Sharma, who is also director of the Canadian Obesity Network, a non-profit education organization made up of obesity clinicians and researchers, says this is unacceptable, especially since the industry has the potential to affect the health of millions of obese Canadians.
"People who are selling things to patients as a cure or a treatment for obesity have an obligation to make sure the treatments they are offering work," he says. "They need to make sure the claims about their treatments are validated in the same manner and at the same level of scientific validity that we do for pharmacological or surgical treatments."

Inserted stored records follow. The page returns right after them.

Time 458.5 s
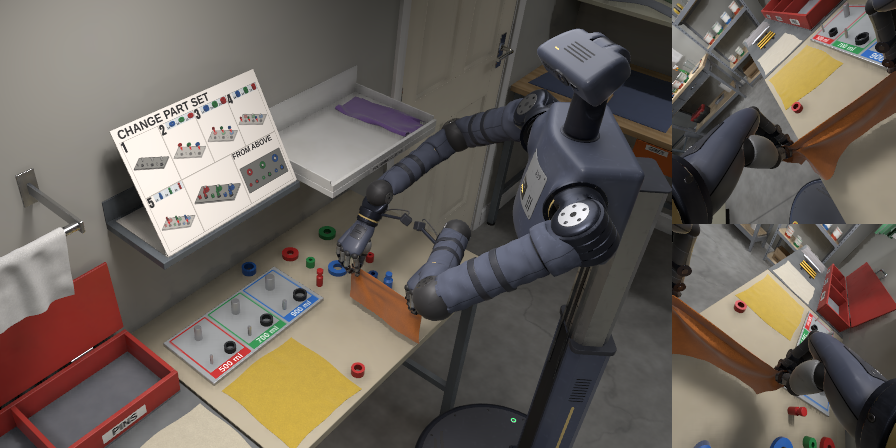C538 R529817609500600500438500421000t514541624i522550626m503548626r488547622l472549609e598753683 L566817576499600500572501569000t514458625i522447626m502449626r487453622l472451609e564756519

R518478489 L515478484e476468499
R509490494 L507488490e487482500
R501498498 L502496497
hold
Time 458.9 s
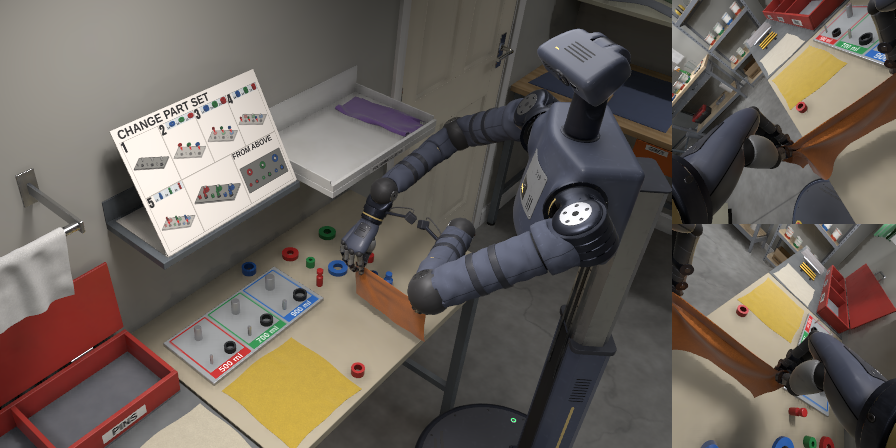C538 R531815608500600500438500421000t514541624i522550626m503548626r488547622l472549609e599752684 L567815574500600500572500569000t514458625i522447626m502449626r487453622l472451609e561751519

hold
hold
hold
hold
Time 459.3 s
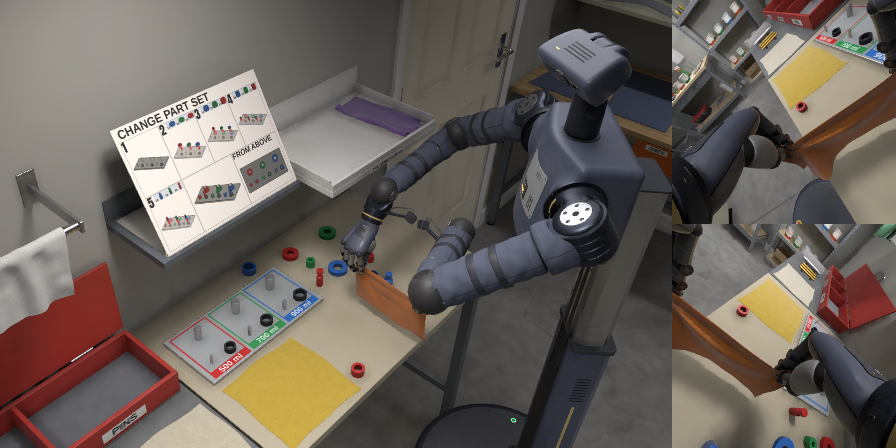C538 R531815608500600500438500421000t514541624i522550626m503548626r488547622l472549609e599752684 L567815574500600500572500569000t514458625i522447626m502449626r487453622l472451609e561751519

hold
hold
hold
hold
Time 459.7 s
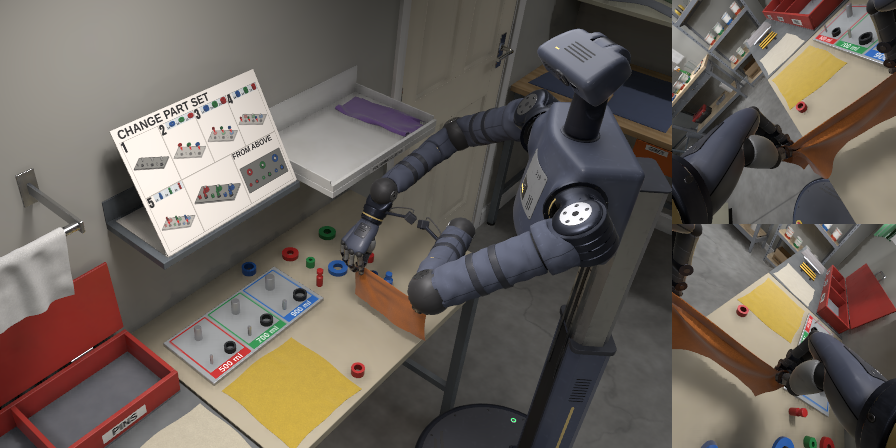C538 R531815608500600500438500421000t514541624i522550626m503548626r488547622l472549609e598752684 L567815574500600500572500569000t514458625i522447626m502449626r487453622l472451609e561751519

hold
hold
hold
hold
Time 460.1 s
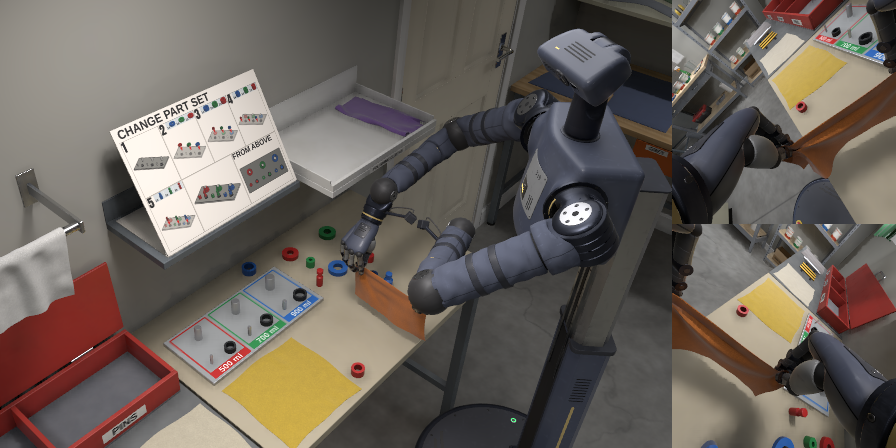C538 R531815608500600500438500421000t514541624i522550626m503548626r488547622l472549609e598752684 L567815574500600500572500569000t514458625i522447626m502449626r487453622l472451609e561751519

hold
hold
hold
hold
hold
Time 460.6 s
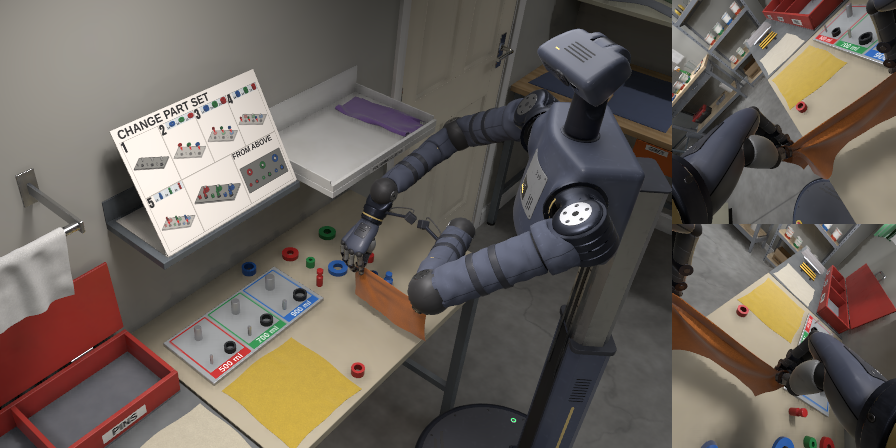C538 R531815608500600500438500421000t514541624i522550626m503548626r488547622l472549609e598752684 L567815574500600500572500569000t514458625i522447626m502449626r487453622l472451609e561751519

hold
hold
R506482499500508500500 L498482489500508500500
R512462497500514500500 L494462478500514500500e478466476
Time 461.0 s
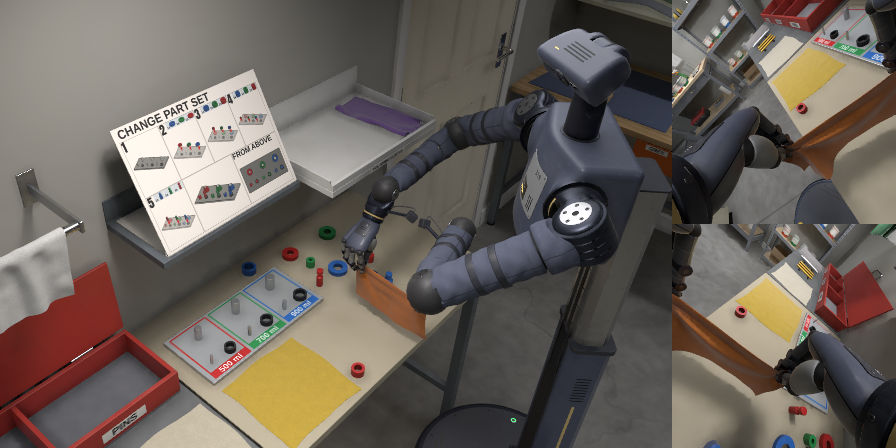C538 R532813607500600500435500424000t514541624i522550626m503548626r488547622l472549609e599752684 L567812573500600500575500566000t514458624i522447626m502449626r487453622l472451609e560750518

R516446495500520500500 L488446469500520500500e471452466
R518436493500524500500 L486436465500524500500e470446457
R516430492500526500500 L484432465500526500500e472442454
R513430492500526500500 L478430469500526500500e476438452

Natural weight-loss supplements and over-the-counter diet remedies make up the largest portion of the weight-loss industry. Health Canada launched the Natural Health Products Directorate on Jan. 1, 2004 to make sure all natural health products sold in Canada are reviewed for quality, safety and efficacy. But critics say the review process isn't stringent enough. York University health policy expert Joel Lexchin says over-the-counter medications should receive the same scrutiny as prescription drugs, whose manufacturers have to submit reams of scientific data, including rigorous human trials, to prove a potential drug is safe.
In a 2004 study, Robert Saper, director of integrative medicine at Boston University Medical Center, found none of the 26 most common ingredients in over-the-counter weight-loss supplements, including green tea, chromium, and guar gum, met acceptable criteria for safety and efficacy. He also said companies skirted the ephedra ban by using related chemicals, such as those found in bitter orange plants, which can also cause cardiovascular problems.
Saper has since turned his attention to analyzing active ingredients in weight-loss supplements. Right now, he says, many of the products imported into North America contain impurities, such as pesticides and heavy metals, or are adulterated with prescription drugs.
Unlike Health Canada's Natural Health Products Directorate, the Federal Drug Administration in the U.S. has no system in place that requires weight-loss companies to prove their products are safe or effective.
David Schardt, a senior nutritionist at the Center for Science in the Public Interest, based in Washington D.C., applauds Health Canada for trying to regulate natural products. But he also says many of the approved product claims are "goofy" and agency officials don't conduct accurate or thorough scientific reviews.
"They approved European pennyroyal to treat giddiness," he says, based on herbal folklore references and Health Canada also approved the plant, a species of mint native to Europe and Asia, to treat flatulence, headaches and nervousness.
"Not only is it goofy, but the evidence (for its efficacy) wasn't very good," says Schardt.
Any obesity drug – either prescription or over-the-counter – that doesn't prevent or reduce a person's risk of developing the health problems associated with the disease, including Type 2 diabetes, heart disease and stroke, shouldn't be sold, says York University's Lexchin.
"They are garbage. They are not effective," he said. "If something is not effective, and it is not 100 per cent safe – and nothing is 100 per cent safe – there are no grounds for keeping it on the market."